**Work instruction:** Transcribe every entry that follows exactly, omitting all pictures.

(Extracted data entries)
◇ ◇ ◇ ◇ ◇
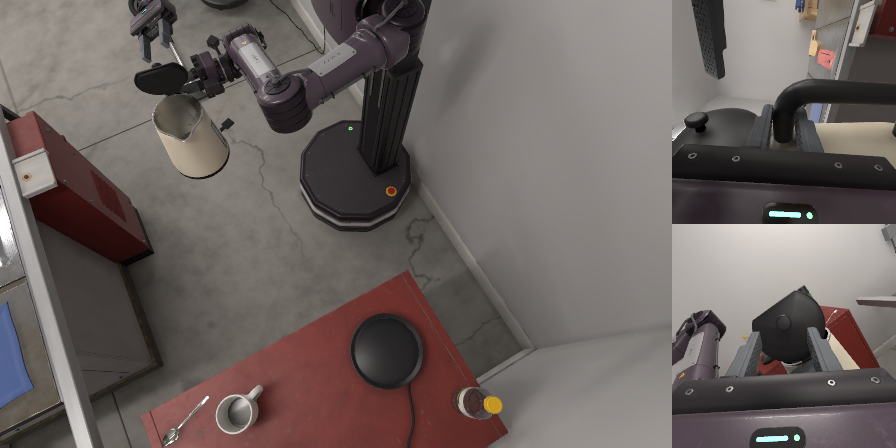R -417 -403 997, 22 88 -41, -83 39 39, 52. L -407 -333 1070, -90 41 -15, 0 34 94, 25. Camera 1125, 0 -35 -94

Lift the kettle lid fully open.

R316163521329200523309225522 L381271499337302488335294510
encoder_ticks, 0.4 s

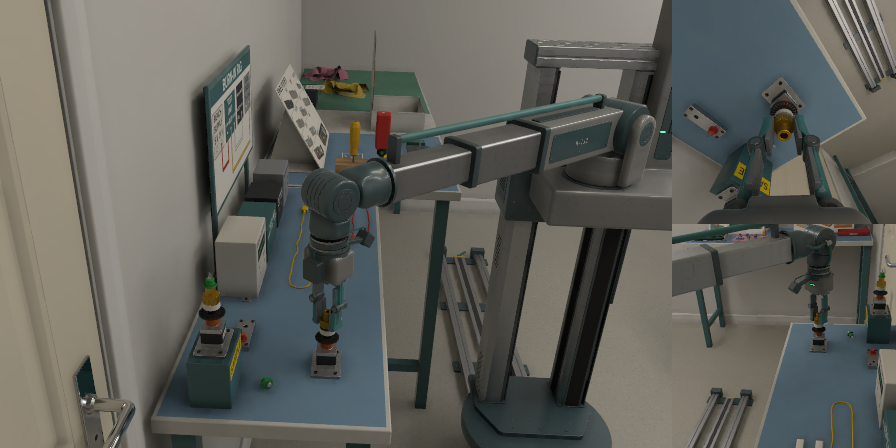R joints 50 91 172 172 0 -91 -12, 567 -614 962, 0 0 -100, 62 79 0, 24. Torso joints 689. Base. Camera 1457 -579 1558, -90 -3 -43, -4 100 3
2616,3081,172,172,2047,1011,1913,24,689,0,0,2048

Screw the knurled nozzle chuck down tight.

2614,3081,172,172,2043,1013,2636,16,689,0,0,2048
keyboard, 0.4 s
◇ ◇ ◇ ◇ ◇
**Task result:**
R -417 -403 997, 22 88 -41, -83 39 39, 52. L -407 -333 1070, -90 41 -15, 0 34 94, 25. Camera 1125, 0 -35 -94

Lift the kettle lid fully open.

R316163521329200523309225522 L381271499337302488335294510
encoder_ticks, 0.4 s

R joints 50 91 172 172 0 -91 -12, 567 -614 962, 0 0 -100, 62 79 0, 24. Torso joints 689. Base. Camera 1457 -579 1558, -90 -3 -43, -4 100 3
2616,3081,172,172,2047,1011,1913,24,689,0,0,2048

Screw the knurled nozzle chuck down tight.

2614,3081,172,172,2043,1013,2636,16,689,0,0,2048
keyboard, 0.4 s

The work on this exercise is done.